30 April 2010

On Fertility, or Infertility, as the case may be

The older I get, the less I care what others think. After seven years of infertility, I got pregnant with child #1 at the age of 42 via in vitro fertilization. I'm 49 - no more kids are coming down the pike. So when I get the question about more kids, I tell them I'm too old, it was too hard getting this one, and I usually I tell them it was an IVF pregnancy. And I find that by opening my mouth about the IVF, it usually results in something like "oh my friend, blah, blah, blah" or "my sister, blah, blah, blah" or "yeah, me too". The more I talk, the more other people talk, the more it's out in the open. I don't think that's a bad thing – infertility tends to run under the radar for the general population, yet it's a big issue. If I'd known, maybe it wouldn't have taken seven years to get pregnant, maybe I'd have gotten into treatment sooner. But I just didn't know.

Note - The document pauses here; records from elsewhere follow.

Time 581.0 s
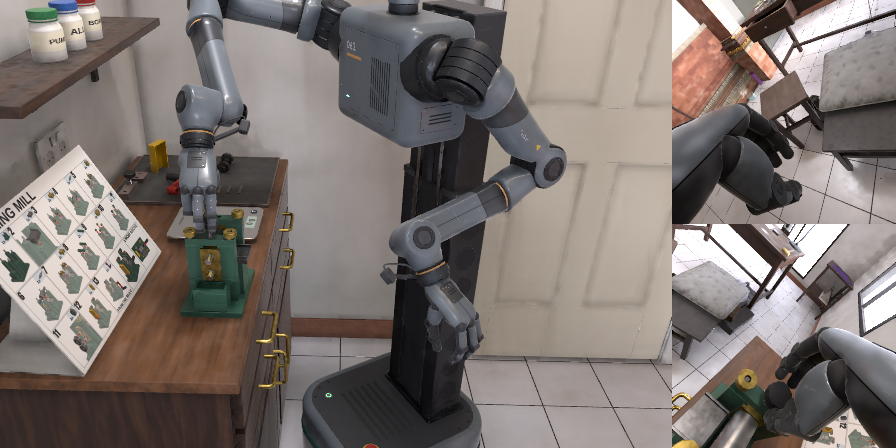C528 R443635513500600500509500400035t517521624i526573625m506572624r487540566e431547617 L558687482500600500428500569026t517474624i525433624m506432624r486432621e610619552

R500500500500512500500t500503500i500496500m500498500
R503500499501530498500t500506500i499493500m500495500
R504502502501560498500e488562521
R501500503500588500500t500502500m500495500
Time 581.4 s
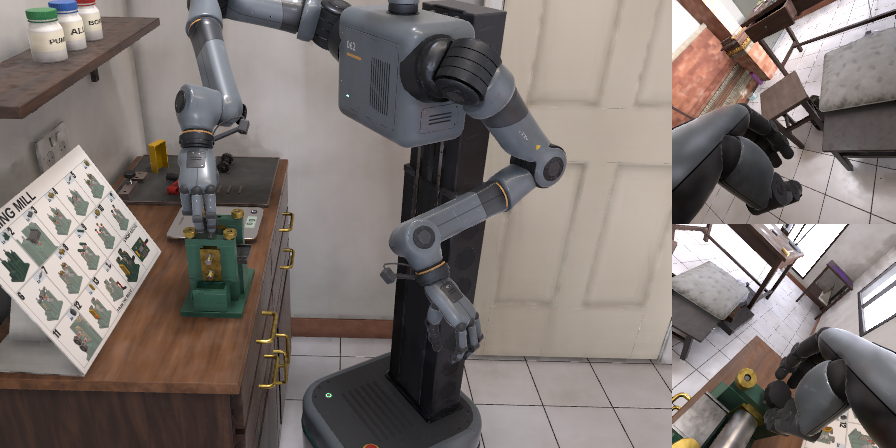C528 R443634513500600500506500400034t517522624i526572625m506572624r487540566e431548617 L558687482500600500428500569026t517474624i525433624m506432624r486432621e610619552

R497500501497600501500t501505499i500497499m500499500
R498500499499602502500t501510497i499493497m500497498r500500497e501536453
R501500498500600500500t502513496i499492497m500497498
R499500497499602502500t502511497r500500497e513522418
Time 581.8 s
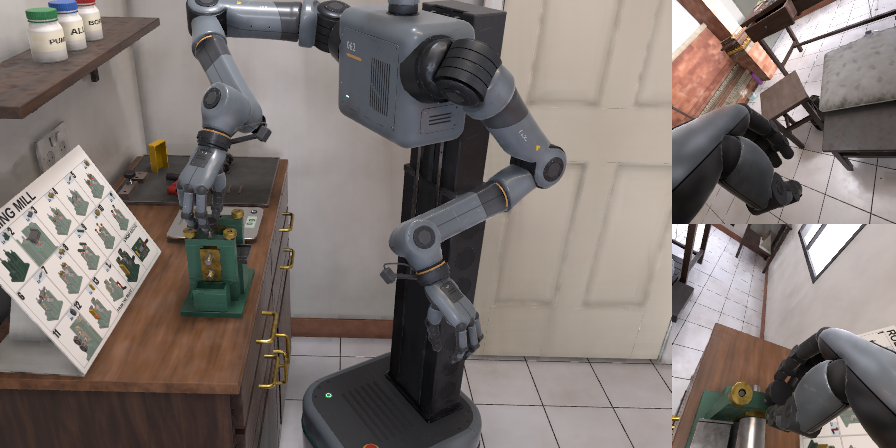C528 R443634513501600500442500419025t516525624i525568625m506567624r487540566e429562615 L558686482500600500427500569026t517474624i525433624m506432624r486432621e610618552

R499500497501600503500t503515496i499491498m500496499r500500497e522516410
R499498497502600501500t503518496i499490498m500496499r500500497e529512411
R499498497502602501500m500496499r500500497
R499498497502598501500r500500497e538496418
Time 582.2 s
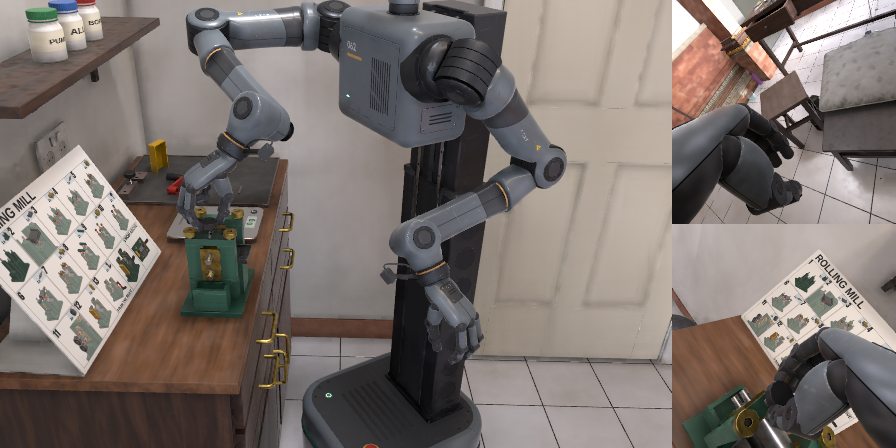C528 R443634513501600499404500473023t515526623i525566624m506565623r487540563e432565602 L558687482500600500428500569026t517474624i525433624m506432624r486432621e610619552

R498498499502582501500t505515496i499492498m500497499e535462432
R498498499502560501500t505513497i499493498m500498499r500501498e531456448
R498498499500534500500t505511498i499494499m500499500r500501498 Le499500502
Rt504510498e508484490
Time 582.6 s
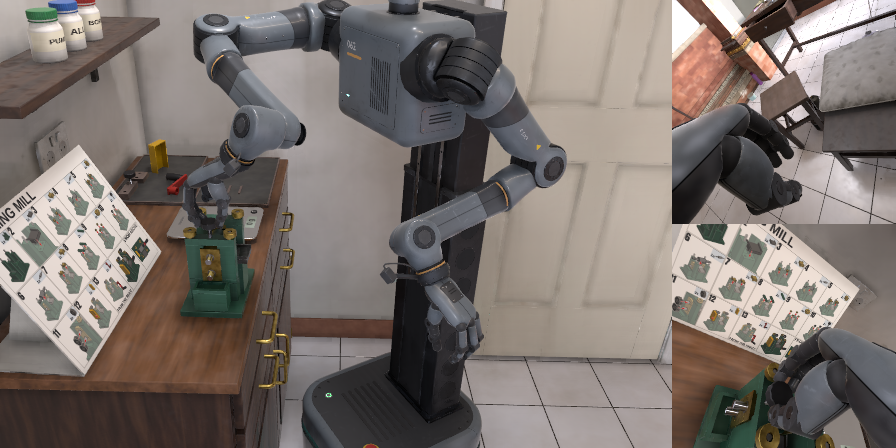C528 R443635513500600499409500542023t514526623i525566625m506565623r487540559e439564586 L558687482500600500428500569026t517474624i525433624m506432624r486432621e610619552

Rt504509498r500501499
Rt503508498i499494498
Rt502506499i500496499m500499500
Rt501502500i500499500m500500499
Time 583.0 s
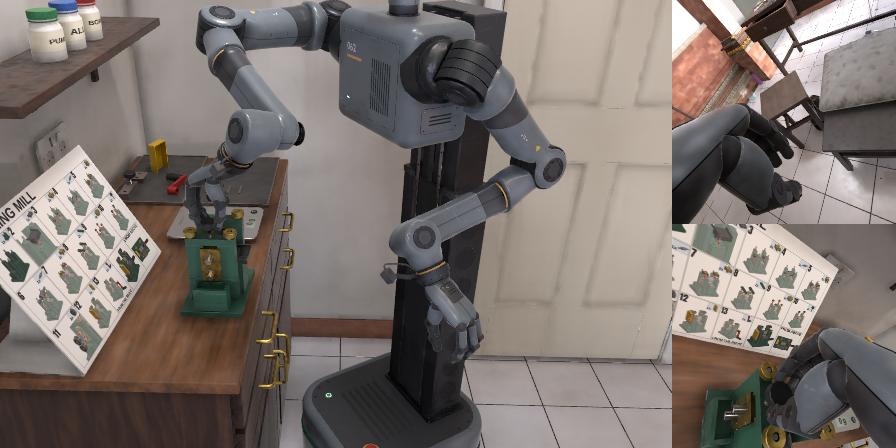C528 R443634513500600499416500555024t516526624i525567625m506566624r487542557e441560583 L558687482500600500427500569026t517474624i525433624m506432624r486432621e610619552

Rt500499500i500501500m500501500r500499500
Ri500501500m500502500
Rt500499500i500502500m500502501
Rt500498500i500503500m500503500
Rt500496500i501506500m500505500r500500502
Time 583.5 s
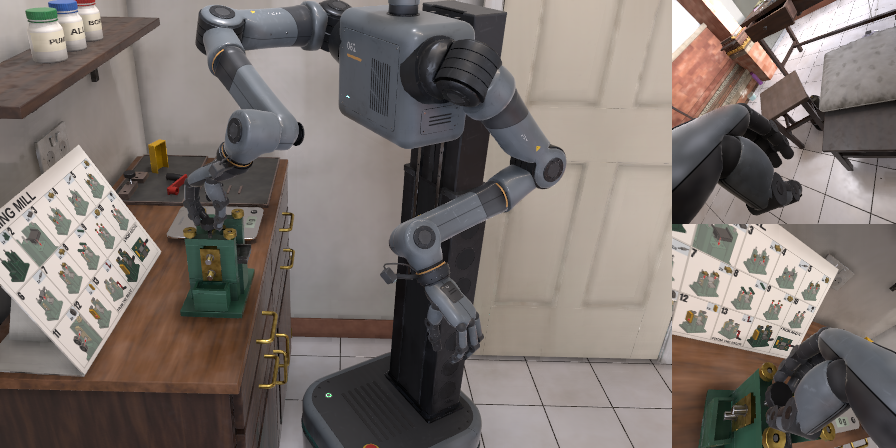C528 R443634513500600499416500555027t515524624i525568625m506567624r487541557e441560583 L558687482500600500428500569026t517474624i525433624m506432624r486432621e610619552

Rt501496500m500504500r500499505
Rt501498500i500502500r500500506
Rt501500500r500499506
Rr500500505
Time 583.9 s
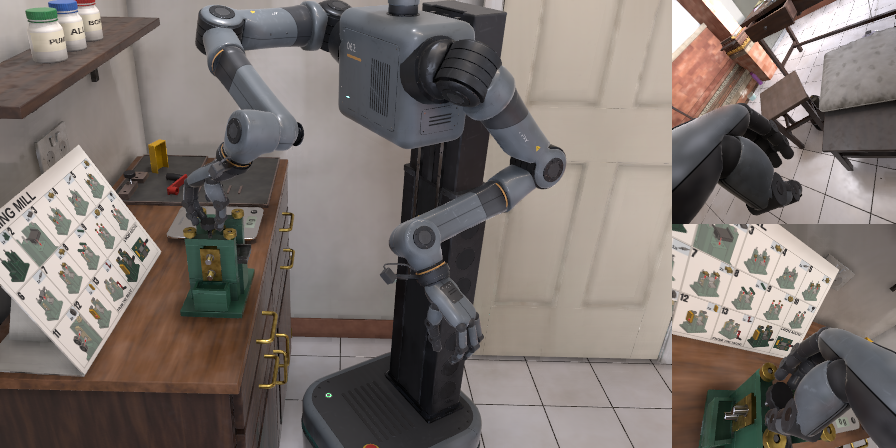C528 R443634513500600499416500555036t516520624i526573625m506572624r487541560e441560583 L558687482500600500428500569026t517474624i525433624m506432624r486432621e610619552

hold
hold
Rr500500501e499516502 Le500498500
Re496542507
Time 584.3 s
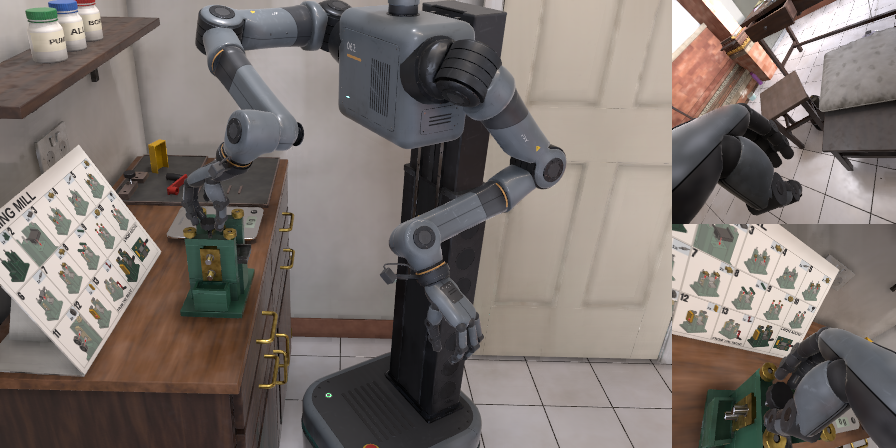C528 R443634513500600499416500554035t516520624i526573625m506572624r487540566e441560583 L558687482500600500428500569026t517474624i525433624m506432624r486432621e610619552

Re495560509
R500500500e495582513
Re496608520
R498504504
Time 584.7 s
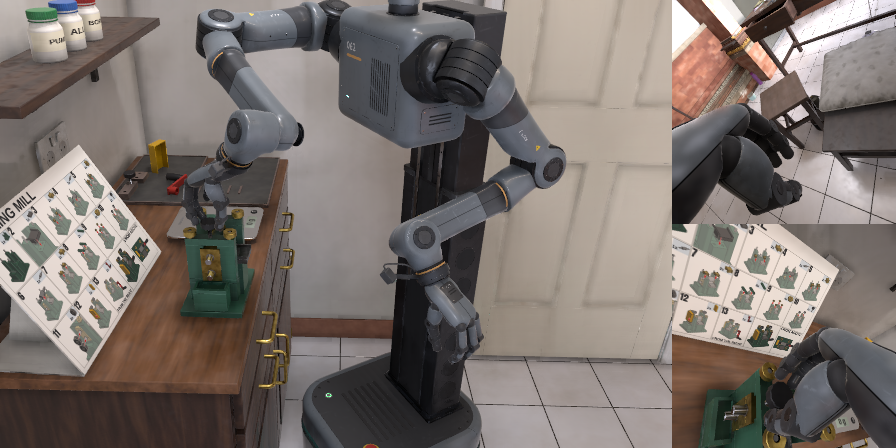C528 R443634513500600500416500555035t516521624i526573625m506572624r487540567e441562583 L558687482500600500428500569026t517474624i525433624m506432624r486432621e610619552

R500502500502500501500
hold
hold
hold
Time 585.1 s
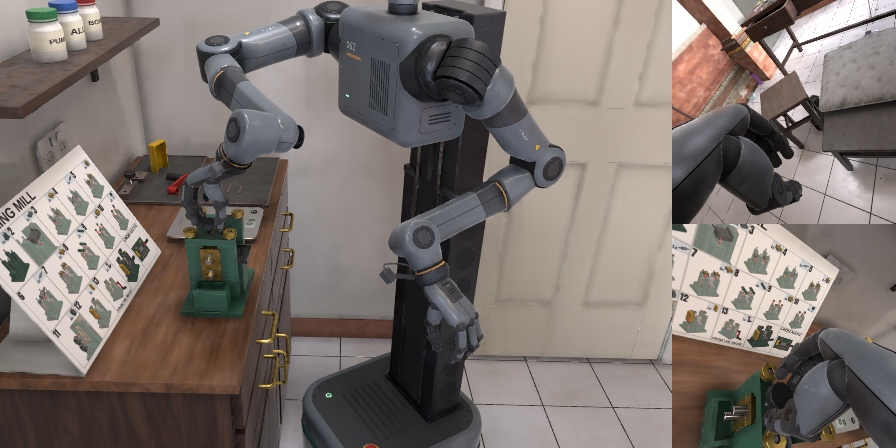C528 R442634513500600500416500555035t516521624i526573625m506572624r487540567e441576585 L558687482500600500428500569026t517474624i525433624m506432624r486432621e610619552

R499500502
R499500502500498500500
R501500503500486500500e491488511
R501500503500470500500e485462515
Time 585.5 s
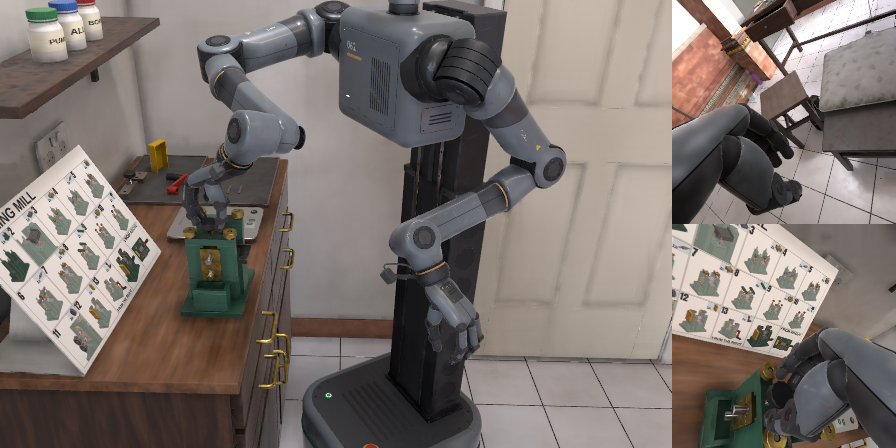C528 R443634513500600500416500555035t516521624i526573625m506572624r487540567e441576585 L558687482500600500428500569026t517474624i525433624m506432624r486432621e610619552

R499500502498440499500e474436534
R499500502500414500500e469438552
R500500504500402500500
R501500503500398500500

Why this now? It's National Infertility Awareness Week. And I'm cleaning out my drafts folder.

29 April 2010

Eleven Into Fifty Minus Three Equals EIGHT

Crap. I'm not accomplishing very much. Or, not very much on my list anyway.

I have actually started item #4: running. I started on Easter Sunday, and have been out there two weekday mornings (at 6:30 thank you very much) and one weekend day (accompanied by small child thank you very much) each week since then - until Monday, that is. On Monday, I had failure:



The track, which has one of those synthetic surfaces, was COVERED with worms. Alive and moving, happy to be out in the drizzle. I went once around, and decided that I really didn't need to be out there avoiding worms in the rain, so I bailed. The high school track team probably squished them all later, but I haven't been back yet to see. Maybe tomorrow.

28 April 2010

The Ramps of Spring

We are, happily, swimming in ramps this spring - rampant with ramps, I dare say. I've been buying them at the Union Square Greenmarket, and we cook 'em up and toss 'em with pasta and are happy little clams. The other night, I augmented the sautéed greens with some potato "croutons" - cooked potatoes, diced and tossed with olive oil, and run under the broiler until they were crispy. They added a lovely rough crunchy texture to the otherwise unctuous dish. While I was slicing and dicing, my sister-in-law stopped by with a bag full of ramps that she'd dug up herself, somewhere up in the Berkshires. We might be going to try some pickled ramps next. Or grilled, alongside a hamburger. Or maybe scrambled eggs stirred into a pan of sautéed ramps. Or ramp marmalade (which sounds more like chutney than marmalade, but sounds good none-the-less)! And, when I remember to buy some sparrow grass, we'll have a bowl of ramps and asparagus.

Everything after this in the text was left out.